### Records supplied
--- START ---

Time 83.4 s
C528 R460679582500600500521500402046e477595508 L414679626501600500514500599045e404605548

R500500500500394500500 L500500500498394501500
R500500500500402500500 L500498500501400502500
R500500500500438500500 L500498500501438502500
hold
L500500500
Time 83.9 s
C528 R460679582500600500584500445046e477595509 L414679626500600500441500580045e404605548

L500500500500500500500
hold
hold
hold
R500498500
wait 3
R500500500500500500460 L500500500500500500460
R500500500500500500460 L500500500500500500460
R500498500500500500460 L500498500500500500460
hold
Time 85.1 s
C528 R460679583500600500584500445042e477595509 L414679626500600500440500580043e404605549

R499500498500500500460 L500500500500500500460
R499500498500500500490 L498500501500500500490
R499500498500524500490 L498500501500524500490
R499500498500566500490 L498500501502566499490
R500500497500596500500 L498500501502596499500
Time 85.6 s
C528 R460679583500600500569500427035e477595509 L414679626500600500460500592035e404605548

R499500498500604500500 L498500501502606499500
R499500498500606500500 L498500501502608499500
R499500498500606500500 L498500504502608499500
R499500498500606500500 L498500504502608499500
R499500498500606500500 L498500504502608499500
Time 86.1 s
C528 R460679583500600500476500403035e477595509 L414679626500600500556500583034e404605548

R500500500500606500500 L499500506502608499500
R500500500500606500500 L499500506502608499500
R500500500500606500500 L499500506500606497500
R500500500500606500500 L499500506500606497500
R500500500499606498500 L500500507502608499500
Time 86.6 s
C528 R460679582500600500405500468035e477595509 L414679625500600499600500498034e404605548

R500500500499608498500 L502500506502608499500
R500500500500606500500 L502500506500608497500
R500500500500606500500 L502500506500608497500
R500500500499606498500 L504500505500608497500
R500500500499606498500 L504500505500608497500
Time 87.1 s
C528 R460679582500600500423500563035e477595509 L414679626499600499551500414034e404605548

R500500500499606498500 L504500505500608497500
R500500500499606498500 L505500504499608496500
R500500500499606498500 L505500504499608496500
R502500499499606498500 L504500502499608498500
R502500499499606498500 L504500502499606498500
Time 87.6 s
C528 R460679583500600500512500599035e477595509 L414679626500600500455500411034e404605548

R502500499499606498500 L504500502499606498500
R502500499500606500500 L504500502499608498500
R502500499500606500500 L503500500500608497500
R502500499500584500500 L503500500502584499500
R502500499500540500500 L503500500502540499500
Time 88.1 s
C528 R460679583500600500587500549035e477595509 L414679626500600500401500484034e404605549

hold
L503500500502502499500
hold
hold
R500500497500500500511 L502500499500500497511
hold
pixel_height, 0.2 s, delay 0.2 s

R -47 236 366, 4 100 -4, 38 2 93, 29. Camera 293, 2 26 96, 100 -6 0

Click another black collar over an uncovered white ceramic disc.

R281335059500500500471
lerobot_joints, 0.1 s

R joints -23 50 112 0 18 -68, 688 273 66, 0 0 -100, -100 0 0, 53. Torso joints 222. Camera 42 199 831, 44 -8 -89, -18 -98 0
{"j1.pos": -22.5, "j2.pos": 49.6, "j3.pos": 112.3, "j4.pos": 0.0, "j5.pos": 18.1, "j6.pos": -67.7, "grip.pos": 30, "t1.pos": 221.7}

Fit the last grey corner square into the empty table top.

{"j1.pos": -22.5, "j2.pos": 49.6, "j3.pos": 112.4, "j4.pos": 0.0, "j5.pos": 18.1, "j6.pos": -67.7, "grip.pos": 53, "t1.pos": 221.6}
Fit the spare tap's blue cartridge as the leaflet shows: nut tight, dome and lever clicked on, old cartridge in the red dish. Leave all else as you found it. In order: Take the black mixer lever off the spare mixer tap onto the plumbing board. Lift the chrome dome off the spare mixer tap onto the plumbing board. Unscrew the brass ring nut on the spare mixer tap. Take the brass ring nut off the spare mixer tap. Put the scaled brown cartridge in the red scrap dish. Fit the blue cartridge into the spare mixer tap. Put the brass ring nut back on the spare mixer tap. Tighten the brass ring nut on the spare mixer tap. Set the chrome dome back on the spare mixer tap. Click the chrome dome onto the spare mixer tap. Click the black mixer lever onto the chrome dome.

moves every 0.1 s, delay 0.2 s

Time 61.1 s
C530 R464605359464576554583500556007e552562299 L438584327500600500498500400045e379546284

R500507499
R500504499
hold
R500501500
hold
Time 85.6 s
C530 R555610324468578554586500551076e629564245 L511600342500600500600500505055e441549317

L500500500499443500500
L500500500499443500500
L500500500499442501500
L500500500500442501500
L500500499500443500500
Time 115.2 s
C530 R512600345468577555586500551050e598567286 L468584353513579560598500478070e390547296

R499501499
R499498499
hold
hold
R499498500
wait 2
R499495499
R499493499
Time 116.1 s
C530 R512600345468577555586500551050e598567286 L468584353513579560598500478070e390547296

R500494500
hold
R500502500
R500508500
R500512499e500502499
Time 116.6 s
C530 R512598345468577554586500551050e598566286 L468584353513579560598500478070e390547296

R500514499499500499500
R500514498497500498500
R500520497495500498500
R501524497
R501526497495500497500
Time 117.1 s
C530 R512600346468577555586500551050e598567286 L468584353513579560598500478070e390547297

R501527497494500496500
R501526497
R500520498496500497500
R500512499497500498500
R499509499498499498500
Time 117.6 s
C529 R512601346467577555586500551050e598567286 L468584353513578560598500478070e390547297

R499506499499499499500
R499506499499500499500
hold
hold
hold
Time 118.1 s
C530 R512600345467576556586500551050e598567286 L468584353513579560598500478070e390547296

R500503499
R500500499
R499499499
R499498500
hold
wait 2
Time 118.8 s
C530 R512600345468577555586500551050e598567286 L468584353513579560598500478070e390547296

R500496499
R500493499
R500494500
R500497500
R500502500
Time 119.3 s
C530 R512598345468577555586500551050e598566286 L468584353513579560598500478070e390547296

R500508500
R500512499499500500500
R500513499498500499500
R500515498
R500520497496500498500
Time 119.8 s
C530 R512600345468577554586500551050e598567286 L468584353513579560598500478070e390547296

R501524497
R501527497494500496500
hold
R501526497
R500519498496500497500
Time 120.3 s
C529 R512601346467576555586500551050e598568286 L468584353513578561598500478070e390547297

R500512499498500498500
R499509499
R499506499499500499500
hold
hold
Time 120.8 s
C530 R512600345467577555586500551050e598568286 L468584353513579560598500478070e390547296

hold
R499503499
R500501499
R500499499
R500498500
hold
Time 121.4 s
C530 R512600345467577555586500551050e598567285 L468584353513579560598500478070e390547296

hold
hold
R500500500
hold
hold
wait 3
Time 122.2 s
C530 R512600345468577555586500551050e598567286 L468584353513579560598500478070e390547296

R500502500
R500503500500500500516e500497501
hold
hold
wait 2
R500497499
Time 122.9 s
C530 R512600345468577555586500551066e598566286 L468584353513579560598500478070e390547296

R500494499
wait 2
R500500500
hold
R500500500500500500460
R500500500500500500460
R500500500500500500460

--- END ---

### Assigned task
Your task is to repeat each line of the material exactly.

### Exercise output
Time 83.4 s
C528 R460679582500600500521500402046e477595508 L414679626501600500514500599045e404605548

R500500500500394500500 L500500500498394501500
R500500500500402500500 L500498500501400502500
R500500500500438500500 L500498500501438502500
hold
L500500500
Time 83.9 s
C528 R460679582500600500584500445046e477595509 L414679626500600500441500580045e404605548

L500500500500500500500
hold
hold
hold
R500498500
wait 3
R500500500500500500460 L500500500500500500460
R500500500500500500460 L500500500500500500460
R500498500500500500460 L500498500500500500460
hold
Time 85.1 s
C528 R460679583500600500584500445042e477595509 L414679626500600500440500580043e404605549

R499500498500500500460 L500500500500500500460
R499500498500500500490 L498500501500500500490
R499500498500524500490 L498500501500524500490
R499500498500566500490 L498500501502566499490
R500500497500596500500 L498500501502596499500
Time 85.6 s
C528 R460679583500600500569500427035e477595509 L414679626500600500460500592035e404605548

R499500498500604500500 L498500501502606499500
R499500498500606500500 L498500501502608499500
R499500498500606500500 L498500504502608499500
R499500498500606500500 L498500504502608499500
R499500498500606500500 L498500504502608499500
Time 86.1 s
C528 R460679583500600500476500403035e477595509 L414679626500600500556500583034e404605548

R500500500500606500500 L499500506502608499500
R500500500500606500500 L499500506502608499500
R500500500500606500500 L499500506500606497500
R500500500500606500500 L499500506500606497500
R500500500499606498500 L500500507502608499500
Time 86.6 s
C528 R460679582500600500405500468035e477595509 L414679625500600499600500498034e404605548

R500500500499608498500 L502500506502608499500
R500500500500606500500 L502500506500608497500
R500500500500606500500 L502500506500608497500
R500500500499606498500 L504500505500608497500
R500500500499606498500 L504500505500608497500
Time 87.1 s
C528 R460679582500600500423500563035e477595509 L414679626499600499551500414034e404605548

R500500500499606498500 L504500505500608497500
R500500500499606498500 L505500504499608496500
R500500500499606498500 L505500504499608496500
R502500499499606498500 L504500502499608498500
R502500499499606498500 L504500502499606498500
Time 87.6 s
C528 R460679583500600500512500599035e477595509 L414679626500600500455500411034e404605548

R502500499499606498500 L504500502499606498500
R502500499500606500500 L504500502499608498500
R502500499500606500500 L503500500500608497500
R502500499500584500500 L503500500502584499500
R502500499500540500500 L503500500502540499500
Time 88.1 s
C528 R460679583500600500587500549035e477595509 L414679626500600500401500484034e404605549

hold
L503500500502502499500
hold
hold
R500500497500500500511 L502500499500500497511
hold
pixel_height, 0.2 s, delay 0.2 s

R -47 236 366, 4 100 -4, 38 2 93, 29. Camera 293, 2 26 96, 100 -6 0

Click another black collar over an uncovered white ceramic disc.

R281335059500500500471
lerobot_joints, 0.1 s

R joints -23 50 112 0 18 -68, 688 273 66, 0 0 -100, -100 0 0, 53. Torso joints 222. Camera 42 199 831, 44 -8 -89, -18 -98 0
{"j1.pos": -22.5, "j2.pos": 49.6, "j3.pos": 112.3, "j4.pos": 0.0, "j5.pos": 18.1, "j6.pos": -67.7, "grip.pos": 30, "t1.pos": 221.7}

Fit the last grey corner square into the empty table top.

{"j1.pos": -22.5, "j2.pos": 49.6, "j3.pos": 112.4, "j4.pos": 0.0, "j5.pos": 18.1, "j6.pos": -67.7, "grip.pos": 53, "t1.pos": 221.6}
Fit the spare tap's blue cartridge as the leaflet shows: nut tight, dome and lever clicked on, old cartridge in the red dish. Leave all else as you found it. In order: Take the black mixer lever off the spare mixer tap onto the plumbing board. Lift the chrome dome off the spare mixer tap onto the plumbing board. Unscrew the brass ring nut on the spare mixer tap. Take the brass ring nut off the spare mixer tap. Put the scaled brown cartridge in the red scrap dish. Fit the blue cartridge into the spare mixer tap. Put the brass ring nut back on the spare mixer tap. Tighten the brass ring nut on the spare mixer tap. Set the chrome dome back on the spare mixer tap. Click the chrome dome onto the spare mixer tap. Click the black mixer lever onto the chrome dome.

moves every 0.1 s, delay 0.2 s

Time 61.1 s
C530 R464605359464576554583500556007e552562299 L438584327500600500498500400045e379546284

R500507499
R500504499
hold
R500501500
hold
Time 85.6 s
C530 R555610324468578554586500551076e629564245 L511600342500600500600500505055e441549317

L500500500499443500500
L500500500499443500500
L500500500499442501500
L500500500500442501500
L500500499500443500500
Time 115.2 s
C530 R512600345468577555586500551050e598567286 L468584353513579560598500478070e390547296

R499501499
R499498499
hold
hold
R499498500
wait 2
R499495499
R499493499
Time 116.1 s
C530 R512600345468577555586500551050e598567286 L468584353513579560598500478070e390547296

R500494500
hold
R500502500
R500508500
R500512499e500502499
Time 116.6 s
C530 R512598345468577554586500551050e598566286 L468584353513579560598500478070e390547296

R500514499499500499500
R500514498497500498500
R500520497495500498500
R501524497
R501526497495500497500
Time 117.1 s
C530 R512600346468577555586500551050e598567286 L468584353513579560598500478070e390547297

R501527497494500496500
R501526497
R500520498496500497500
R500512499497500498500
R499509499498499498500
Time 117.6 s
C529 R512601346467577555586500551050e598567286 L468584353513578560598500478070e390547297

R499506499499499499500
R499506499499500499500
hold
hold
hold
Time 118.1 s
C530 R512600345467576556586500551050e598567286 L468584353513579560598500478070e390547296

R500503499
R500500499
R499499499
R499498500
hold
wait 2
Time 118.8 s
C530 R512600345468577555586500551050e598567286 L468584353513579560598500478070e390547296

R500496499
R500493499
R500494500
R500497500
R500502500
Time 119.3 s
C530 R512598345468577555586500551050e598566286 L468584353513579560598500478070e390547296

R500508500
R500512499499500500500
R500513499498500499500
R500515498
R500520497496500498500
Time 119.8 s
C530 R512600345468577554586500551050e598567286 L468584353513579560598500478070e390547296

R501524497
R501527497494500496500
hold
R501526497
R500519498496500497500
Time 120.3 s
C529 R512601346467576555586500551050e598568286 L468584353513578561598500478070e390547297

R500512499498500498500
R499509499
R499506499499500499500
hold
hold
Time 120.8 s
C530 R512600345467577555586500551050e598568286 L468584353513579560598500478070e390547296

hold
R499503499
R500501499
R500499499
R500498500
hold
Time 121.4 s
C530 R512600345467577555586500551050e598567285 L468584353513579560598500478070e390547296

hold
hold
R500500500
hold
hold
wait 3
Time 122.2 s
C530 R512600345468577555586500551050e598567286 L468584353513579560598500478070e390547296

R500502500
R500503500500500500516e500497501
hold
hold
wait 2
R500497499
Time 122.9 s
C530 R512600345468577555586500551066e598566286 L468584353513579560598500478070e390547296

R500494499
wait 2
R500500500
hold
R500500500500500500460
R500500500500500500460
R500500500500500500460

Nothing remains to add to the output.